Giovanni Allevi in concerto eseguirà, oltre ai suoi più grandi successi, i brani di «Alien», il suo ultimo album di inediti.
«Gli Alieni siamo noi - dice Allevi - che con la nostra sensibilità, cerchiamo lampi di poesia tra le pieghe dell’esistenza quotidiana. Rifiutando l’omologazione, affermiamo con delicatezza la nostra unicità, facendo della vita un’opera d’arte. È la musica che ci permette di guardare il mondo con occhi nuovi, tanto da riscoprire l’incanto in ciò che ci circonda, fino a sentirci alieni circondati da alieni».
Quale è stata la fonte d’ispirazione del tuo ultimo lavoro?

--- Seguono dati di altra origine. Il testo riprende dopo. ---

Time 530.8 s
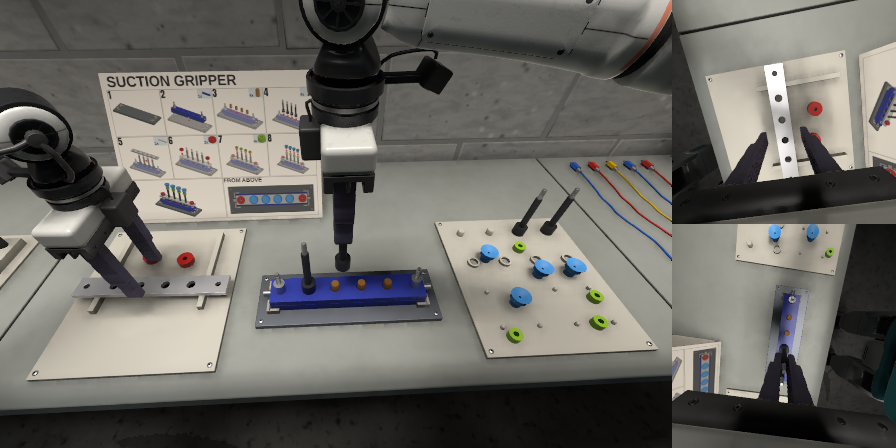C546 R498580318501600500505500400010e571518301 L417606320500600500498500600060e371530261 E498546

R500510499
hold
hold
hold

«Le composizioni del mio nuovo album sono nate nell’arco di diversi anni da idee ritmiche o melodiche che circolavano nella mia testa senza darmi pace. Avevo bisogno di dare una forma a questa musica che aleggiava in ogni momento della mia vita, dalla quotidiana routine dei pochi giorni a casa alla movimentata e alterata condizione emotiva vissuta durante le performance nelle lunghe tournée. Ogni frammento aveva però una sua identità precisa che mi ha richiesto di confrontarmi con la sua natura per poter essere strutturato nel tempo».

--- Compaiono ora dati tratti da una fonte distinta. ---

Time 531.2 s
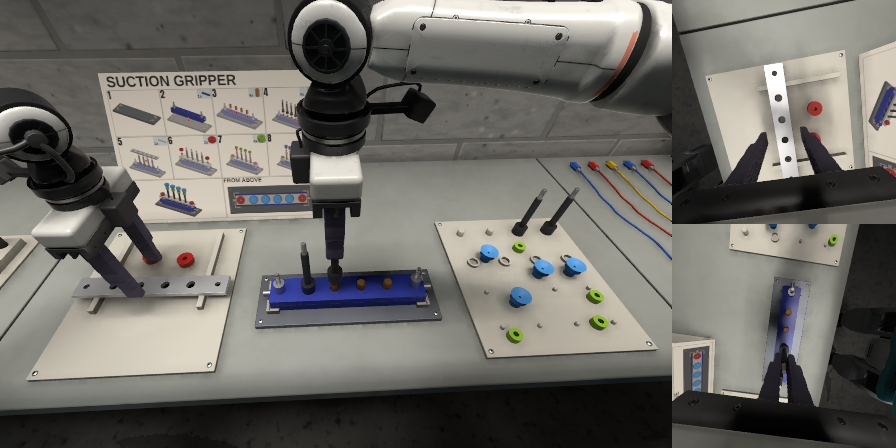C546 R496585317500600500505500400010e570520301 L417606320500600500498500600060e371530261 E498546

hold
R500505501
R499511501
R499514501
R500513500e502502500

Da questo ha origine il tuo album?
«Sì, ne è derivato forse il mio disco più complesso, dove la ricerca musicale è tesa verso la dilatazione delle forme e l’esecuzione verte verso il raggiungimento di una purezza maniacale del suono. In particolare ho sentito il bisogno di usare la forma sonata, una forma musicale storicizzata ma assolutamente attuale, in grado di organizzare in maniera più estesa contenuti ritmici e melodici mutuati però dalla contemporaneità».

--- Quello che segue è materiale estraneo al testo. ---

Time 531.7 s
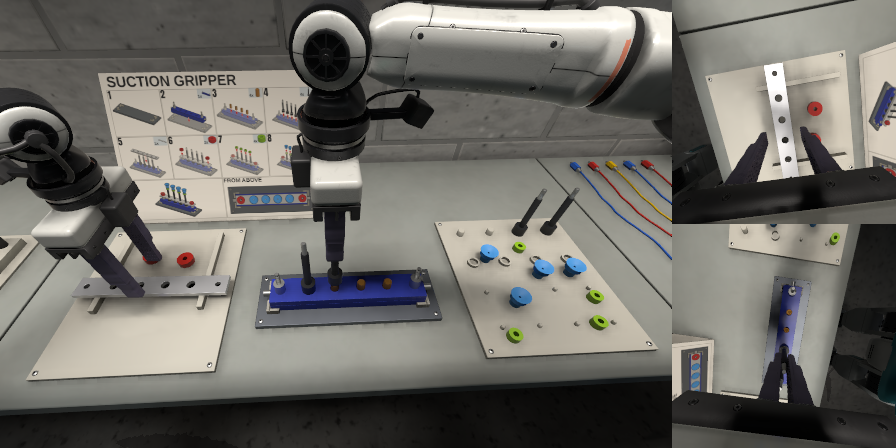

Il tuo cd e il tuo tour li hai chiamati «Alien»? Perché?
«Ho voluto chiamare “Alien” questo progetto musicale, nato lontano dalle richieste del mercato, lontano dalle esigenze discografiche, ma vicino a tutte quelle persone che vogliono vedere oltre la realtà che ci raccontano, oltre quell’universo sconsiderato e infelice che sembra crollarci addosso ad ogni istante. Solo con gli occhi della musica si riesce a svelare la realtà, a “vedere oltre”. E così “Alien” è un disco carico di energia, di appassionata vitalità, denso e impetuoso come è la vita che dobbiamo andarci a prendere, e che possiamo afferrare se solo riusciamo a spogliarci dei nostri pregiudizi e di quelli che gli altri ci impongono; se guardiamo all’essenza delle cose, se impariamo a riconoscere chi ci è intorno come qualcuno di speciale, se impariamo ad osservare il mondo che ci circonda senza dare nulla di scontato».
Dammi una definizione, una descrizione di Alien.
«Alien è un gesto d’amore nei confronti del reale, non la ricerca di un mondo parallelo, non la volontà di fuggire dalle difficoltà del presente, ma la convinzione che qui e ora è l’unico e il migliore dei mondi possibili e che gran parte di quello che viviamo nella nostra vita dipende da noi e dalle nostre scelte».
E come definiresti te stesso?
«Guarda, “Alien” mi rappresenta in questo momento più di ogni altro aggettivo, nel descrivere l’assoluta esigenza di voler rimanere uguale a me stesso. Paradossalmente, essere se stessi e volere con tutte le proprie forze continuare ad esserlo può sembrare un gesto “alieno” presupposti e pregiudizi, sovraccarico di definizioni e informazioni.

Per questo ho sentito l’esigenza di ribadire che, a volte, sentirsi inadeguato, deriso da una realtà performante e potente, può rappresentare un irrinunciabile desiderio di rimanere legati alla propria essenza: fragile, delicata, leggera ma coerente a sé stessa e per questo inattaccabile».